Two Russian cybercrime groups have been exploiting a high-severity zero-day in the widely used WinRAR file compressor, cybersecurity firm ESET has found.
Researchers first spotted the attacks on July 18th when its telemetry detected a file in an unusual directory path.
Nearly a week later, ESET concluded that the suspicious activity was linked to the exploitation of an unknown zero-day vulnerability in WinRAR, a utility for compressing files that has a user base of around 500 million.
The vulnerability, now being tracked as CVE-2025-8088, abused alternate data streams, a Windows feature that allows different ways of representing the same file path.
The exploit abused that feature to trigger a previously unknown path traversal flaw, causing WinRAR to plant malicious executables in attacker-chosen file paths %TEMP% and %LOCALAPPDATA%, which Windows normally makes off-limits because of their ability to execute code.
Essentially, the attacks backdoor computers that actually open malicious archives attached to phishing messages, some of which are personalized.
According to ESET telemetry, such archives were used in spearphishing campaigns from July 18th to 21st, 2025, targeting financial, manufacturing, defense, and logistics companies in Europe and Canada.
The vulnerability was exploited in the form of job application documents. In all cases, the attackers sent a CV hoping that a curious target would open it. ESET said none of the targets were compromised.
The cybersecurity firm has determined that the attacks came from RomCom, its tracking designation for a financially motivated crime group operating out of Russia. The group is also known as Storm-0978, Tropical Scorpius, or UNC2596.
By exploiting a previously unknown zero-day vulnerability in WinRAR, the RomCom group has shown that it is willing to invest serious effort and resources into its cyberoperations,”
ESET.
“This is at least the third time that RomCom has been caught exploiting a significant zero-day vulnerability in the wild,” said ESET.

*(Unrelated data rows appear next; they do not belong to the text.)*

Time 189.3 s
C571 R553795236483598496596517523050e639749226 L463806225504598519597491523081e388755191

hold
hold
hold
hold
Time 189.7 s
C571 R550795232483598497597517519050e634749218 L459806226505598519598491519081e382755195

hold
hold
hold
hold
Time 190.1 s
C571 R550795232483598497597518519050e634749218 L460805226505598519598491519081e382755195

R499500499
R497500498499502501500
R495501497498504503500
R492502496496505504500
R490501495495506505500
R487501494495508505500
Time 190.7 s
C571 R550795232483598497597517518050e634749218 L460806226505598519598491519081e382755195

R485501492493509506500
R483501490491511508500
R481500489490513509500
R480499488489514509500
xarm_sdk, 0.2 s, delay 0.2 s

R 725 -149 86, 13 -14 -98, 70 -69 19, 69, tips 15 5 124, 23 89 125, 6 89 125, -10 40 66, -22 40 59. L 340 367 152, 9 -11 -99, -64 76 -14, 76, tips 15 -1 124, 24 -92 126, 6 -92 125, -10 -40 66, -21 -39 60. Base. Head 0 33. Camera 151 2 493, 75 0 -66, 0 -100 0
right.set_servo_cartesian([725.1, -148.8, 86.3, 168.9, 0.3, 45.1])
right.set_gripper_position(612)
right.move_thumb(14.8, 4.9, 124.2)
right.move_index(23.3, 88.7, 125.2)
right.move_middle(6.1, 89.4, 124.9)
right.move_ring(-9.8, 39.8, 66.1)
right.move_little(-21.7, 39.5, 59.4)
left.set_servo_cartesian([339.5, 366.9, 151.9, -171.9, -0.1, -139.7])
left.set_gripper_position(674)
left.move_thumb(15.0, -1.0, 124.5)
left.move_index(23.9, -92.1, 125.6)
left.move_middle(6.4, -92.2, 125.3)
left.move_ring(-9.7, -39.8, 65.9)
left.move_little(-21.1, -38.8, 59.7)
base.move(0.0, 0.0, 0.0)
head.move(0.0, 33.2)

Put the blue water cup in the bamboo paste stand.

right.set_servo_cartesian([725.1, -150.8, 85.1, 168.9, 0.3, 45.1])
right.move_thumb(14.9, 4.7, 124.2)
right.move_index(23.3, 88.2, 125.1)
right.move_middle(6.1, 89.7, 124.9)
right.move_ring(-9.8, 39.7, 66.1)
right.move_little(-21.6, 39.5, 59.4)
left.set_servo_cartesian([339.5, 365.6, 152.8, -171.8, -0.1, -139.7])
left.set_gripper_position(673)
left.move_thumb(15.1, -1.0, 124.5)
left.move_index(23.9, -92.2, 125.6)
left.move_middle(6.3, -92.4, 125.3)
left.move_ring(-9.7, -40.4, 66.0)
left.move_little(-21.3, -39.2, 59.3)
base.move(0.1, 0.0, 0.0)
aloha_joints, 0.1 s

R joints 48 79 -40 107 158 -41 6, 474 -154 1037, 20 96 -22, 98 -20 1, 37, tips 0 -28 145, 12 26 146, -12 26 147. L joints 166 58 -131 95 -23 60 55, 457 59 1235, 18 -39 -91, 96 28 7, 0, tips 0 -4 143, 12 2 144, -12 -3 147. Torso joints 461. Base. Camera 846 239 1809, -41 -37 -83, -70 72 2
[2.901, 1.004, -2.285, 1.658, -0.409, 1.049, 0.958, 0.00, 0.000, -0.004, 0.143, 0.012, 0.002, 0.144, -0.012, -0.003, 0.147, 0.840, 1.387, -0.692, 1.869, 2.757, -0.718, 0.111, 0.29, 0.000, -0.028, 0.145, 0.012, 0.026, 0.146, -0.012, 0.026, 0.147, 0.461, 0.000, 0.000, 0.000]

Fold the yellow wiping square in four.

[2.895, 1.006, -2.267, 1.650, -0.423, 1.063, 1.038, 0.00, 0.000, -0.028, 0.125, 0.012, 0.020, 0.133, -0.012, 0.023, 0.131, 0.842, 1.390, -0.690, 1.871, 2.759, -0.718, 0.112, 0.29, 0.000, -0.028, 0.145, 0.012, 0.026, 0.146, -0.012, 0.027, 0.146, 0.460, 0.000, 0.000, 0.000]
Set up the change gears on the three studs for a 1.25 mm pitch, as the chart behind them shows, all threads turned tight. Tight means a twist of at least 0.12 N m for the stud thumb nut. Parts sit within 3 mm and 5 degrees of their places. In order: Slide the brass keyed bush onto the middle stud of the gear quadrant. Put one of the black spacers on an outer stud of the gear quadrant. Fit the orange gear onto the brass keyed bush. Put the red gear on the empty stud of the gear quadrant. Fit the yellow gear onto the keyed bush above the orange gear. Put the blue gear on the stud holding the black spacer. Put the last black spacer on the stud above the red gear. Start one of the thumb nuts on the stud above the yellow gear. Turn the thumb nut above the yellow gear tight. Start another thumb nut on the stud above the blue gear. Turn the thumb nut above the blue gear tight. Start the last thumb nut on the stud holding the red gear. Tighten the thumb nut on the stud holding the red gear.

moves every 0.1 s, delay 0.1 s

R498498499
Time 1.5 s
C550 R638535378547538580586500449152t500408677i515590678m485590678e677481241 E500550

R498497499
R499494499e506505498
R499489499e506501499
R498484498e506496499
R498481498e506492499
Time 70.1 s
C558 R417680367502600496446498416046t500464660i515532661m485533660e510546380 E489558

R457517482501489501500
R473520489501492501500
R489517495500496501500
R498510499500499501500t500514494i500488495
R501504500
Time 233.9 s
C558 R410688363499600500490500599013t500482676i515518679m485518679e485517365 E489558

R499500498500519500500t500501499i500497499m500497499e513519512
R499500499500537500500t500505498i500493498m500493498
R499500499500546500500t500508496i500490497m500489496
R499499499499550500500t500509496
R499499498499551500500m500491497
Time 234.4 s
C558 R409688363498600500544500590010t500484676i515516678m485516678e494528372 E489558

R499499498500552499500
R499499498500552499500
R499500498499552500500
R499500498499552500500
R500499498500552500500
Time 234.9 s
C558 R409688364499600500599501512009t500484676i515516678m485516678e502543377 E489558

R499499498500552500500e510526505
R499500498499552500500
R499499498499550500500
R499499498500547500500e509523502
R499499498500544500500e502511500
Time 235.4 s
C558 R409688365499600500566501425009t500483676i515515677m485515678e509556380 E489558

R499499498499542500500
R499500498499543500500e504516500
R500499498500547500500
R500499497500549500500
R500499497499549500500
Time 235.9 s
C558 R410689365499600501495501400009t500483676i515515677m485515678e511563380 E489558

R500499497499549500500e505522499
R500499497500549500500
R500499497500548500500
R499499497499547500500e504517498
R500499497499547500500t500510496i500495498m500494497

Previous examples include the abuse of CVE-2023-36884 via Microsoft Word in June 2023, and the combined vulnerabilities assigned CVE‑2024‑9680 chained with another previously unknown vulnerability in Windows, CVE‑2024‑49039.
“By exploiting a previously unknown zero-day vulnerability in WinRAR, the RomCom group has shown that it is willing to invest serious effort and resources into its cyberoperations,” ESET’s Anton Cherepanov, Peter Strýček, and Damien Schaeffer wrote.
RomCom wasn’t the only group exploiting CVE-2025-8088, by the way. According to the Russian security firm Bi.ZONE, the same vulnerability was being actively exploited by a group it tracks as Paper Werewolf.
It’s unclear whether the two Russian cybercrime groups are connected. Either way, ESET said that it notified WinRAR developers of their findings, and a fix was released a few days later
It’s not the first time WinRAR vulnerabilities have been exploited to spread malware, so the problem is not going away.
WinRAR is almost a perfect vehicle for spreading malware because it has no automated mechanism for installing new updates – users must actively download and install patches on their own. Users should stay away from WinRAR versions prior to the current one, 7.13.